ISLAMABAD, Pakistan, Aug. 17 (UPI) -- Washington has no cause for concern for now about the safety of Pakistan's nuclear arsenal following a militant attack on its air base, a U.S. official said.
Questions about the protection of Pakistan's nuclear weapons arose after a group of heavily armed militants early Thursday broke through security at Pakistan's Minhas air force base in Kamra in Punjab province and engaged security forces at the facility in a gun battle. The attack ended after the security forces killed eight of the militants while losing one of their own. One plane was damaged.
U.S. State Department spokeswoman Victoria Nuland, when asked about the attack and its implications, said Islamabad in a statement denied there was any nuclear material or any nuclear weapons at the base, adding the United States has no information to contradict that statement.
She said Pakistan, aware of the range of potential threats to its nuclear arsenal, has secured its nuclear arsenal accordingly.
"We do talk about these issues and support Pakistani efforts to keep them secure, and we have for quite a long, long time," Nuland said. "And we don't have any reason to be concerned at this moment."
The New York Times quoted Pakistani authorities as saying they believe Islamic militants were responsible for the attack on the base, northwest of Islamabad, which again pointed to the militants' determination to attack the country's sensitive installations.
In May 2011, militants attacked a military base in Pakistan's port city of Karachi, leaving 10 people dead.
Thursday's attack happened at a time when there is speculation the Pakistani military may be readying for an operation in the North Waziristan tribal area, which U.S. officials say they believe is a haven for the Haqqani network and other militant groups to launch attacks on American forces in neighboring Afghanistan.
The Washington Post reported the Pakistani Taliban claimed responsibility for the attack, with a spokesman, Ihsanullah Ihsan, saying it was to avenge military actions in the tribal areas of northwestern Pakistan.
Ihsan claimed "dozens of security people" died in the attack, adding: "We could do anything and target whatever we want.
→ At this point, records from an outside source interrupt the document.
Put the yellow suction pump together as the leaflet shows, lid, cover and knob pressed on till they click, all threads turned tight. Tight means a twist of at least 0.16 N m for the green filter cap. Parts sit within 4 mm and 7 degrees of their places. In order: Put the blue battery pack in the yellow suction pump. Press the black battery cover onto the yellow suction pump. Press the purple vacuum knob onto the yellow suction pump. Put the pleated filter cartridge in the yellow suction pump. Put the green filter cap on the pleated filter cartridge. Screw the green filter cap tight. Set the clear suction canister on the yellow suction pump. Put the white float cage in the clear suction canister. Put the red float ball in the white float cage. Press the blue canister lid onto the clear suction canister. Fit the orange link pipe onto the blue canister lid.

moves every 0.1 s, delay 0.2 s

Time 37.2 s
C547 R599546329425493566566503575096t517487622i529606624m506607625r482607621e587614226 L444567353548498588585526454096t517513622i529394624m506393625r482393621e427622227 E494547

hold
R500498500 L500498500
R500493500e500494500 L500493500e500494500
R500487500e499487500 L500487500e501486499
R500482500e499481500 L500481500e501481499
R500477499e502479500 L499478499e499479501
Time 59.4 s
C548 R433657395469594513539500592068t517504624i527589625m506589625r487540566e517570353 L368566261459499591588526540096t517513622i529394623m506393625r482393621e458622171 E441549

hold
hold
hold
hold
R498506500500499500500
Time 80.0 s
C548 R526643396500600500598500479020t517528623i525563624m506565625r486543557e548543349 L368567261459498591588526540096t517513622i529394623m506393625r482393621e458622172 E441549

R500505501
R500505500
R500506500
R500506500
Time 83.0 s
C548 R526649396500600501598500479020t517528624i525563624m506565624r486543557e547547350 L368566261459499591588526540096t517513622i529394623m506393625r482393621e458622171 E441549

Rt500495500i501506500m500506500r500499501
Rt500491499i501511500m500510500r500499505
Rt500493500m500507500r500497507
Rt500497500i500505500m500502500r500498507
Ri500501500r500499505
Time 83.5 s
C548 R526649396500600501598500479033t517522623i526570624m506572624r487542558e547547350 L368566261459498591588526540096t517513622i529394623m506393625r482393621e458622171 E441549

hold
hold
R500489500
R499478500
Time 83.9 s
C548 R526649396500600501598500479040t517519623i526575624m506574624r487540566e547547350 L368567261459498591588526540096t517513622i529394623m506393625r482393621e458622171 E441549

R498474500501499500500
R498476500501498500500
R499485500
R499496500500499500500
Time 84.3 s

Our fighters can hit any target anywhere."
Security analysts told the Post it was not true nuclear assets were kept at the base.
"Nuclear assets management is totally a separate issue and is being dealt with separately," one analyst said.
Britain's Daily Telegraph said the Thursday incident was the third attack on the air base since 2007, and was also the most audacious.
The report said Shaun Gregory at Bradford University's Pakistan Security Research Unit had warned -- after the most recent attack prior to Thursday -- that terrorist attacks could set off fires or explosions at Pakistani bases, thereby by posing radiological threats or lead to seizure of vital components by militants for creating their own weapon.
"Questions will be raised about nuclear weapons -- though the militants were stopped, they entered a high security area and kept security forces engaged for more than 2 hours," security analyst Hasan Askari Rizvi told the Los Angeles Times, "That means the government of Pakistan and the military will have to address the lapses and weaknesses that exist in their security systems."